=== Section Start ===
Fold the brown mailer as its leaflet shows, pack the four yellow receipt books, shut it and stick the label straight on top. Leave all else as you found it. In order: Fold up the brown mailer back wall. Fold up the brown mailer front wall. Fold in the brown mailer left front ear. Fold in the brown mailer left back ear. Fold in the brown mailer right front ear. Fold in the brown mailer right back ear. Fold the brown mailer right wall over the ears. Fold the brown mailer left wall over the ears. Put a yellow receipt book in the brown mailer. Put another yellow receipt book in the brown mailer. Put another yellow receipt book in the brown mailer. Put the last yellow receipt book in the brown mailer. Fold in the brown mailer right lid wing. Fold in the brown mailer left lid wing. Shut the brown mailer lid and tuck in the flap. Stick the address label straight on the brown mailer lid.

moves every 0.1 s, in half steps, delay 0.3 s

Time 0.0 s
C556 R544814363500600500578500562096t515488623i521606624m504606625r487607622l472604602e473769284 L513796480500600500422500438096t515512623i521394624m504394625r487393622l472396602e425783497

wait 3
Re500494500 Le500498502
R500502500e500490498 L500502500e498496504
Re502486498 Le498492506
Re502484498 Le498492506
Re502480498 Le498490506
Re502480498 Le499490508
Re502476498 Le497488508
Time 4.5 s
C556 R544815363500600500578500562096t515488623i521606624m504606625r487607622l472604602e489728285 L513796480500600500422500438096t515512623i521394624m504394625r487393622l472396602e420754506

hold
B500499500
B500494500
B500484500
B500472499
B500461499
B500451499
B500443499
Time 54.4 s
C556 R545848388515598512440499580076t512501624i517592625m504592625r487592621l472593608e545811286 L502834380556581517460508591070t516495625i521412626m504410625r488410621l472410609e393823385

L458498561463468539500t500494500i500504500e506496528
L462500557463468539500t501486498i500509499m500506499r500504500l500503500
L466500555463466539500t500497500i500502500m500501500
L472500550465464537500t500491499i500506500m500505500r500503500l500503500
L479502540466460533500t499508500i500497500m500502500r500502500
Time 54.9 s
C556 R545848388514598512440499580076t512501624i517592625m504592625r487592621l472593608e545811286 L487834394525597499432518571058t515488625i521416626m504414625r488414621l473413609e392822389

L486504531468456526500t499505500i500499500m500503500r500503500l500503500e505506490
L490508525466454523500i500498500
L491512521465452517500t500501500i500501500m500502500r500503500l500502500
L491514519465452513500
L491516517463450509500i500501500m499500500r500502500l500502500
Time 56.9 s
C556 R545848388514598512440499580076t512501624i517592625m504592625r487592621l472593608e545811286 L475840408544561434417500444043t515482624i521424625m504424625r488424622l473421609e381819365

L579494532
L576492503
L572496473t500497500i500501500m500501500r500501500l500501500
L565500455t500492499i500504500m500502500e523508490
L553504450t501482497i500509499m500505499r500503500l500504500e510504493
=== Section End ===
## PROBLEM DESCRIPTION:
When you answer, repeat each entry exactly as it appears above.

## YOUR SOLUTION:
Fold the brown mailer as its leaflet shows, pack the four yellow receipt books, shut it and stick the label straight on top. Leave all else as you found it. In order: Fold up the brown mailer back wall. Fold up the brown mailer front wall. Fold in the brown mailer left front ear. Fold in the brown mailer left back ear. Fold in the brown mailer right front ear. Fold in the brown mailer right back ear. Fold the brown mailer right wall over the ears. Fold the brown mailer left wall over the ears. Put a yellow receipt book in the brown mailer. Put another yellow receipt book in the brown mailer. Put another yellow receipt book in the brown mailer. Put the last yellow receipt book in the brown mailer. Fold in the brown mailer right lid wing. Fold in the brown mailer left lid wing. Shut the brown mailer lid and tuck in the flap. Stick the address label straight on the brown mailer lid.

moves every 0.1 s, in half steps, delay 0.3 s

Time 0.0 s
C556 R544814363500600500578500562096t515488623i521606624m504606625r487607622l472604602e473769284 L513796480500600500422500438096t515512623i521394624m504394625r487393622l472396602e425783497

wait 3
Re500494500 Le500498502
R500502500e500490498 L500502500e498496504
Re502486498 Le498492506
Re502484498 Le498492506
Re502480498 Le498490506
Re502480498 Le499490508
Re502476498 Le497488508
Time 4.5 s
C556 R544815363500600500578500562096t515488623i521606624m504606625r487607622l472604602e489728285 L513796480500600500422500438096t515512623i521394624m504394625r487393622l472396602e420754506

hold
B500499500
B500494500
B500484500
B500472499
B500461499
B500451499
B500443499
Time 54.4 s
C556 R545848388515598512440499580076t512501624i517592625m504592625r487592621l472593608e545811286 L502834380556581517460508591070t516495625i521412626m504410625r488410621l472410609e393823385

L458498561463468539500t500494500i500504500e506496528
L462500557463468539500t501486498i500509499m500506499r500504500l500503500
L466500555463466539500t500497500i500502500m500501500
L472500550465464537500t500491499i500506500m500505500r500503500l500503500
L479502540466460533500t499508500i500497500m500502500r500502500
Time 54.9 s
C556 R545848388514598512440499580076t512501624i517592625m504592625r487592621l472593608e545811286 L487834394525597499432518571058t515488625i521416626m504414625r488414621l473413609e392822389

L486504531468456526500t499505500i500499500m500503500r500503500l500503500e505506490
L490508525466454523500i500498500
L491512521465452517500t500501500i500501500m500502500r500503500l500502500
L491514519465452513500
L491516517463450509500i500501500m499500500r500502500l500502500
Time 56.9 s
C556 R545848388514598512440499580076t512501624i517592625m504592625r487592621l472593608e545811286 L475840408544561434417500444043t515482624i521424625m504424625r488424622l473421609e381819365

L579494532
L576492503
L572496473t500497500i500501500m500501500r500501500l500501500
L565500455t500492499i500504500m500502500e523508490
L553504450t501482497i500509499m500505499r500503500l500504500e510504493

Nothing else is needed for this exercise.